For most of us in the so-called civilized Western World, solar cooking is a fun gadget or something to do when we go camping. In many Third World countries, though, a solar cooking can mean so much more.

In the rural regions of many Third World countries, families cook their food over a smoky fire fueled by wood and dried dung chips. Anyone who has not had to live this way can not conceive of the remarkable difference that a solar stove can make in the lives of a family who has no choice but to cook this way. Imagine yourself for a minute in the situation - what does that smoky wood fire mean to your life?

First, it means that someone in the family must spend hours finding the fuel for the fire. There's no local supermarket where you can buy a bag of Kingsford charcoal briquets. Instead, someone - a child if there is one old enough - has to go out looking for wood or animal dung that is dry enough to burn. If you're lucky enough to own animals - even a few chickens - you hoard their droppings, spreading them out in the sun to dry so they can make fuel for the fire. That's hours a day spent finding fuel to cook food instead of playing, or better yet, studying so you can learn to read and do something better with your life.

If gathering your own fuel isn't possible - if you must instead spend your time working, or growing food to eat or making things to sell - then you'll have to pay dearly for fuel to light your fire so that you can cook your food. In a world where money is so scarce that a job making the equivalent of a dollar a day is a job to be valued, fuel for the fire can cost more than the food that it cooks.

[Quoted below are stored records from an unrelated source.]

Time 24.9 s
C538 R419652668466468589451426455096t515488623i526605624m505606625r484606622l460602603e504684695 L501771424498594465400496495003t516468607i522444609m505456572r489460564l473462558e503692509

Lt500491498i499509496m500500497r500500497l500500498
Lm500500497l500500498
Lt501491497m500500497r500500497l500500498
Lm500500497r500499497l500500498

But money and time are only part of the cost. The World Health Organization estimates that in 23 of the poorest countries in the world, a full 10% of the deaths can be attributed to just two causes: poor water sanitation and indoor air pollution from smoky fires used for cooking and heat. (source: Why Solar Cook?) In fact, health professionals estimate that indoor cooking fires that use solid fuel contribute to childhood pneumonia, which kills 4 million children a year in poor countries, as well as a number of other illnesses - including glaucoma - that they see all too frequently.

Benefits of Solar Cooking

Solar cookers for these countries offers an array of benefits that are hard to achieve in other ways. Solar cookers allow people to :

  • pasteurize water, making it safe for drinking
  • cook healthy foods like dried legumes
  • use the 25% of their income used for cooking fuels in other ways
  • reduce the danger of burns - very real when cooking fires are the only way to cook
  • reduce illnesses caused or exacerbated by toxic smoke
  • reduce the impact on the environment of solid fuel fires

The Cost of Solar Cooking

The cost of a solar cooker depends on the complexity or features of the cooker itself. There are a number of organizations that distribute solar cookers that cost less than $20 each to make. A solar oven may cost $50 for a family - a prohibitive cost for most - but microfinancing can help them to afford it.

Solar Cooking Fun Facts

  • There are solar ovens that can be installed in an outside wall so that the oven can be accessed from indoors.
  • One massive solar cooker in India prepares food for 20,000 pilgrims a day. (source: Solar cooking and health).
  • It's possible to can food and preserve fruits and meats by dehydration in a solar cooker.
  • You can make your own solar cooker with a cardboard box, aluminum foil and a sheet of glass.
  • There are dozens of ways to help families in Third World countries get a solar cooker.
  • A solar cooker can reduce a family's need for solid fuel by 40%.
  • The solar oven is as easy to use as a slow cooker - and cooks just as well.

 For more information about solar cookers and Solar Cookers International, visit the Solar Cookers Wiki and find out how you can help promote health, economic goals and save the planet at the same time.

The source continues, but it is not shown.